The moral of this story, I suppose, is that one person’s take-away may be another person’s question mark.
Two weeks ago, in the late light of a February afternoon, I had the privilege of facilitating Lake Institute’s first Distinguished Visitors Dialogue, a new series bringing together exemplary leaders from the fields of faith and philanthropy for conversation and reflection. For this inaugural dialogue, titled “Faith and Philanthropy: Blueprints for the Common Good?,” our delightfully distinguished visitors were Bishop Jennifer Baskerville Burrows, of the Episcopal Diocese of Indianapolis, and David Dodson, recently retired president of MDC, a nonprofit organization helping Southern leaders and communities advance economic mobility for people on the margins through education, employment, economic security, and strategic philanthropy.
Together, for more than an hour, we talked about what faith and philanthropy can do to help create a better world.

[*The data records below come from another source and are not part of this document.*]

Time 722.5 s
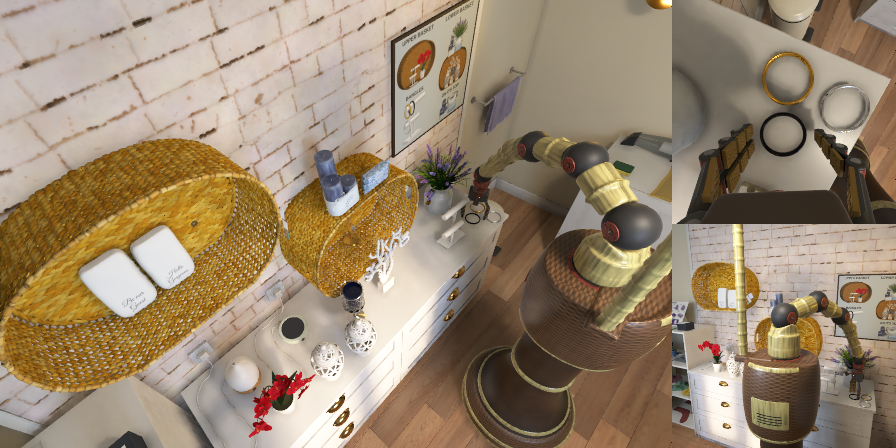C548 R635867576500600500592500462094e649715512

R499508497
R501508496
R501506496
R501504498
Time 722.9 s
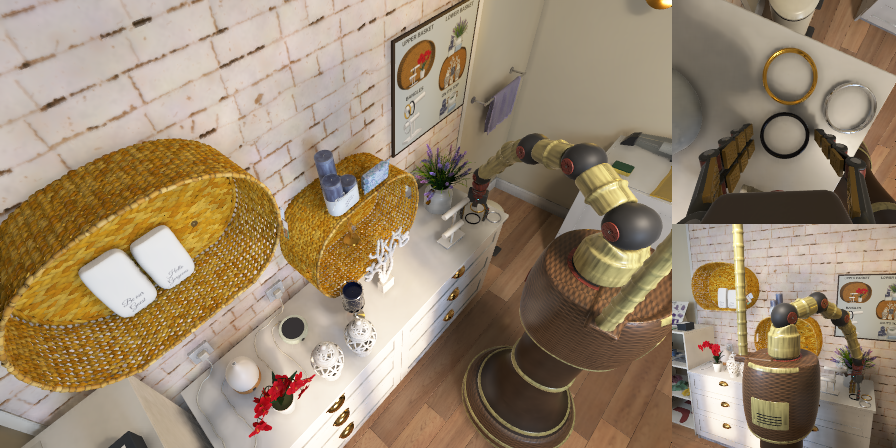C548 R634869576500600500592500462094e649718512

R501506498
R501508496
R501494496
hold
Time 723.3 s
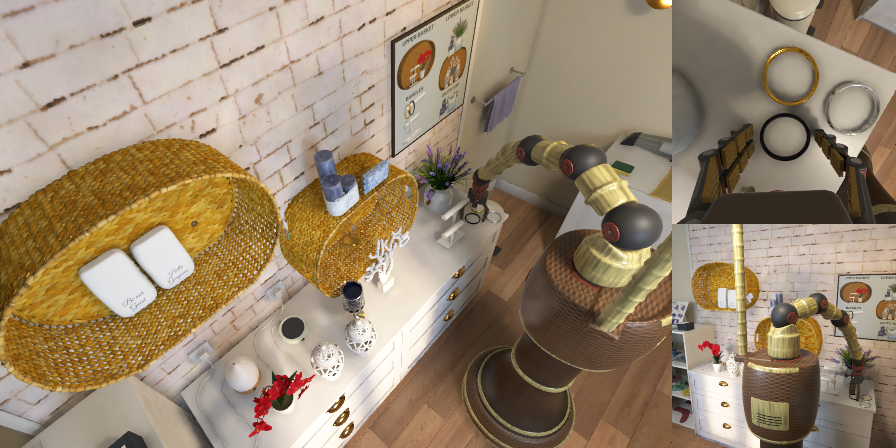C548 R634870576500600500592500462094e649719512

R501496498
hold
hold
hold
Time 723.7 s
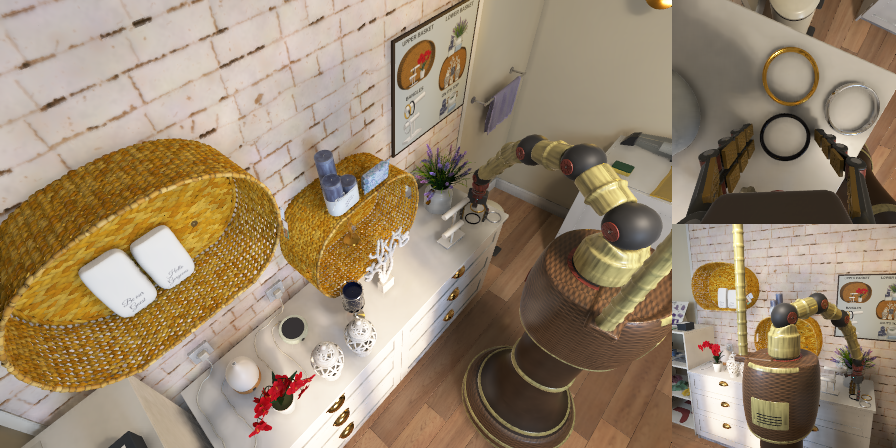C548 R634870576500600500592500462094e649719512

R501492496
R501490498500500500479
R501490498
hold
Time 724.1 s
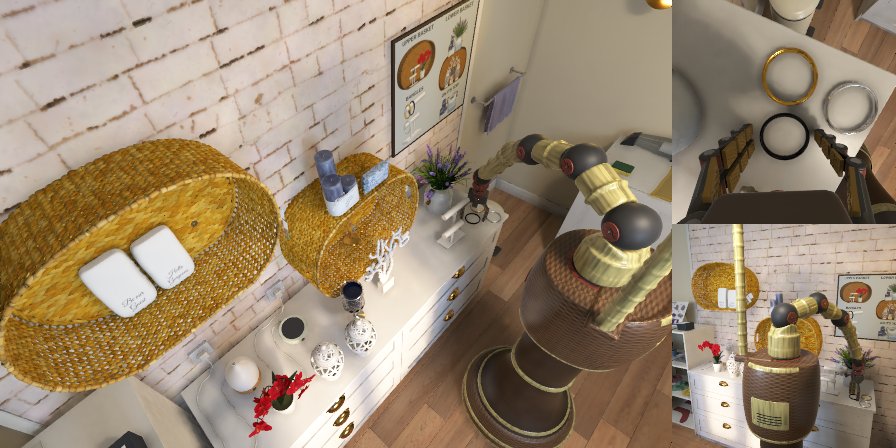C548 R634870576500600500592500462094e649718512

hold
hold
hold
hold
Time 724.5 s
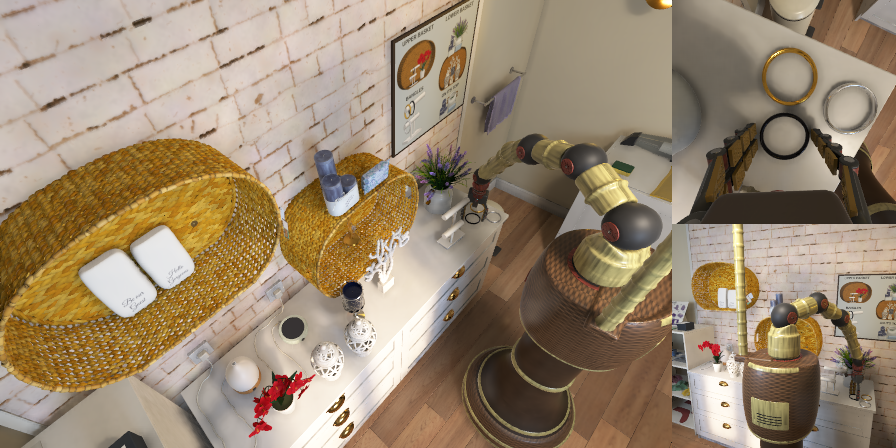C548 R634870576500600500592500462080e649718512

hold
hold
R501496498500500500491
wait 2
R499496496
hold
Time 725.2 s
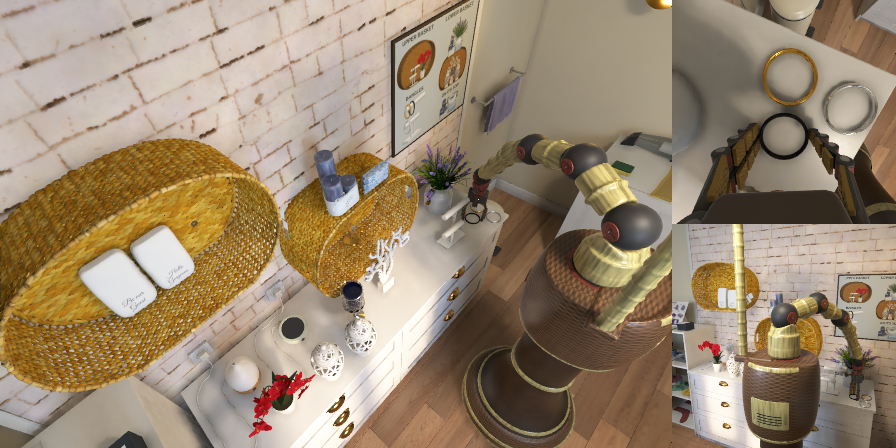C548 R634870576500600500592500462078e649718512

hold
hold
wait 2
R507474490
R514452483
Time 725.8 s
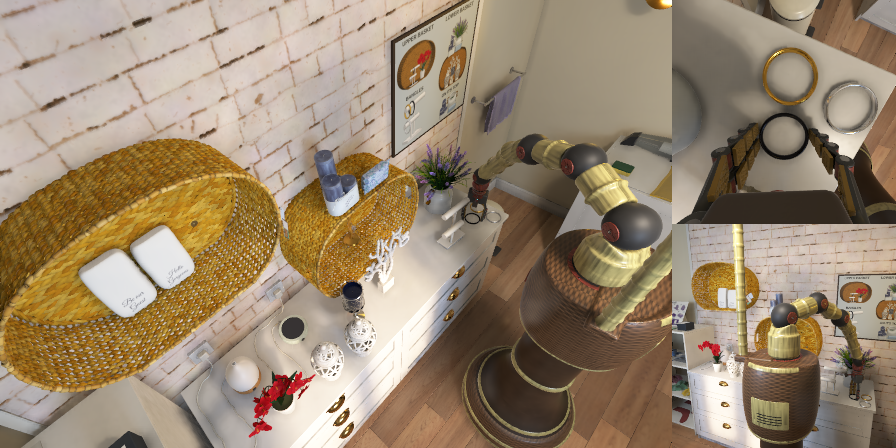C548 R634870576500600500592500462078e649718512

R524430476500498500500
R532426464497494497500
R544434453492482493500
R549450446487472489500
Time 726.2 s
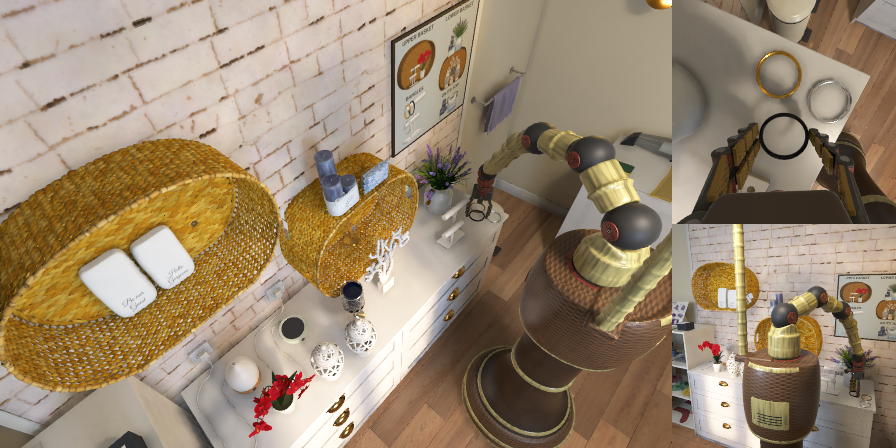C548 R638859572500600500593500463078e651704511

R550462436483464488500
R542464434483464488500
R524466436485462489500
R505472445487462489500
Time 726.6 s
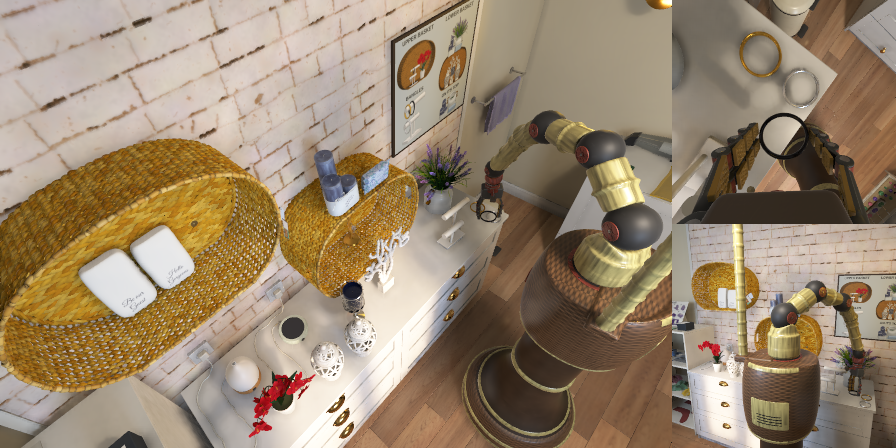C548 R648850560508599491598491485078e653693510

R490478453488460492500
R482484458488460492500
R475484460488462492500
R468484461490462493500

I hope you will listen to this recording of our conversation and form some take-aways for your own time and place. Here are a few take-aways of my own, from the many wise, hard and hopeful things that our two distinguished visitors discussed.
The Beloved Community
First, and profoundly, David Dodson and Bishop Jennifer Baskerville-Burrows gave us a vision of the good society. They noted that, at their best, both faith and philanthropy call us to seek a world in which all persons are loved, known and heard, a world in which all are treated with dignity and respect. Whether we name this ideal ‘the common good,’ or ‘the beloved community,’ it is a compelling and hopeful vision of a world in which, in Bishop Jennifer’s clarion words, “all can thrive, all are loved. Period. No conditions. No qualifiers. I care about your well-being as much as I care about my own.” This vision of the good, shared and sharpened by both speakers, was a striking and welcome antidote to so much current public tug-and-pull that, as David Dodson put it, treats the common good as “a zero-sum game.”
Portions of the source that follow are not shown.